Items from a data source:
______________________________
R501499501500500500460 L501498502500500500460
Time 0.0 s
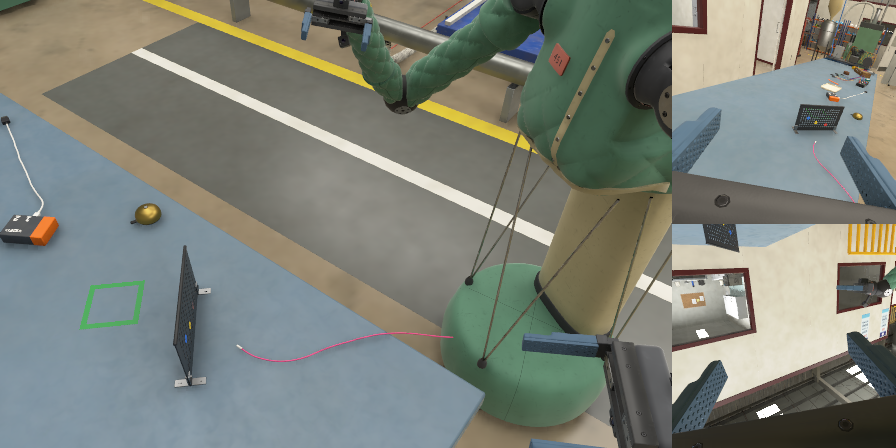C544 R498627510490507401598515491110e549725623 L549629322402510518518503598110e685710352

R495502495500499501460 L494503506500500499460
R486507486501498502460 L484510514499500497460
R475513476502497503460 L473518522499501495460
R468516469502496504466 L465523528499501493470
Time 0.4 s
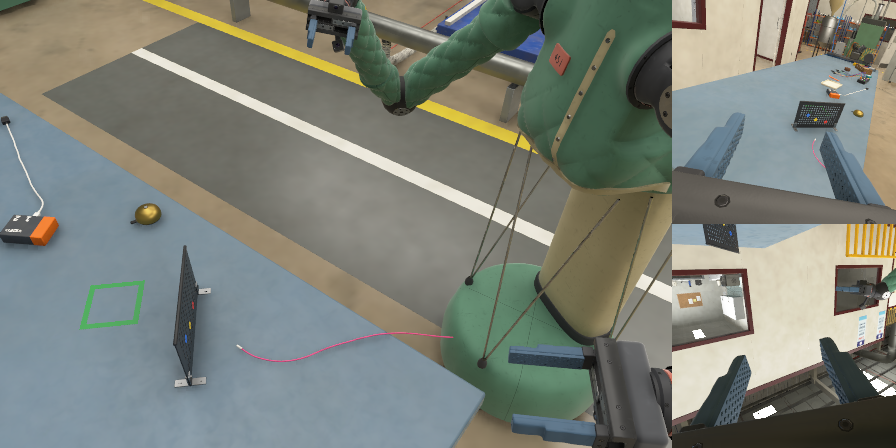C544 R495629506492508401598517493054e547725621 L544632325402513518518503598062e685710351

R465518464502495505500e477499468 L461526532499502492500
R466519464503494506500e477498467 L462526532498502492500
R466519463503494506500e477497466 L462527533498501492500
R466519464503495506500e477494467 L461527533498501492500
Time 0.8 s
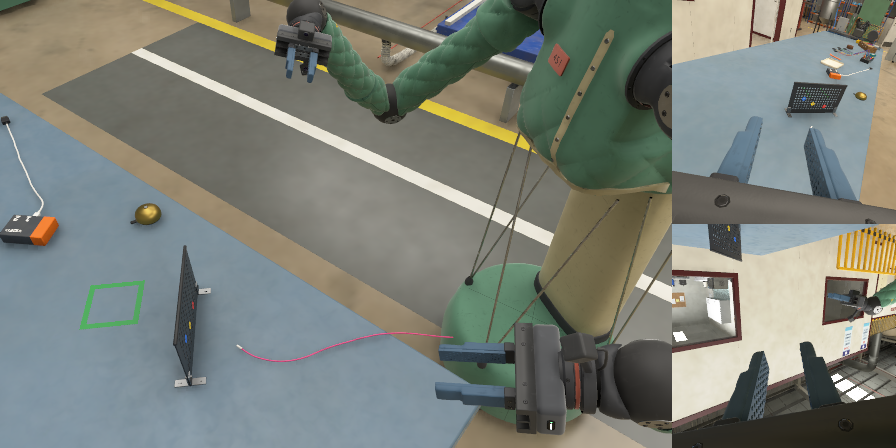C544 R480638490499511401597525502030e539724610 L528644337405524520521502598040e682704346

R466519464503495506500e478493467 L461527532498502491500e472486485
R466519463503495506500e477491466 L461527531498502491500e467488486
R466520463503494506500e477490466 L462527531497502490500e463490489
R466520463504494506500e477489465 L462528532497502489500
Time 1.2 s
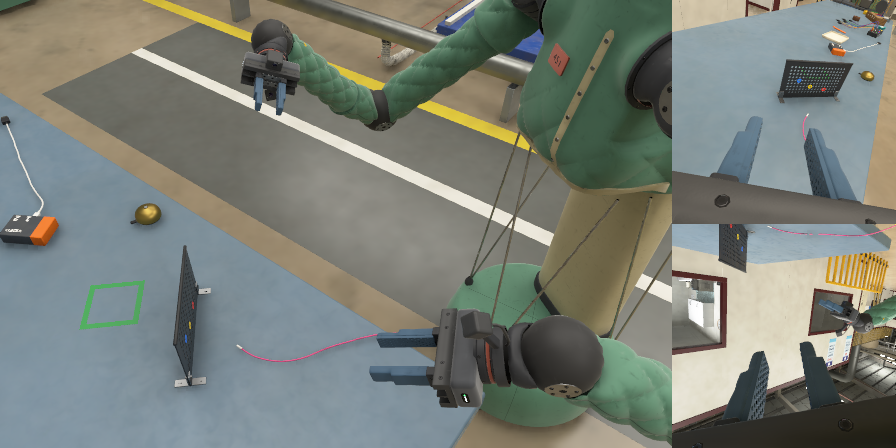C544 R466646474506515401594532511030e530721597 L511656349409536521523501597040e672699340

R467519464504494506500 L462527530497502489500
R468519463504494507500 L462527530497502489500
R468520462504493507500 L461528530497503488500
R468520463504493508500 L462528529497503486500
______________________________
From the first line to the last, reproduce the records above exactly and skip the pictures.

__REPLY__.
R501499501500500500460 L501498502500500500460
Time 0.0 s
C544 R498627510490507401598515491110e549725623 L549629322402510518518503598110e685710352

R495502495500499501460 L494503506500500499460
R486507486501498502460 L484510514499500497460
R475513476502497503460 L473518522499501495460
R468516469502496504466 L465523528499501493470
Time 0.4 s
C544 R495629506492508401598517493054e547725621 L544632325402513518518503598062e685710351

R465518464502495505500e477499468 L461526532499502492500
R466519464503494506500e477498467 L462526532498502492500
R466519463503494506500e477497466 L462527533498501492500
R466519464503495506500e477494467 L461527533498501492500
Time 0.8 s
C544 R480638490499511401597525502030e539724610 L528644337405524520521502598040e682704346

R466519464503495506500e478493467 L461527532498502491500e472486485
R466519463503495506500e477491466 L461527531498502491500e467488486
R466520463503494506500e477490466 L462527531497502490500e463490489
R466520463504494506500e477489465 L462528532497502489500
Time 1.2 s
C544 R466646474506515401594532511030e530721597 L511656349409536521523501597040e672699340

R467519464504494506500 L462527530497502489500
R468519463504494507500 L462527530497502489500
R468520462504493507500 L461528530497503488500
R468520463504493508500 L462528529497503486500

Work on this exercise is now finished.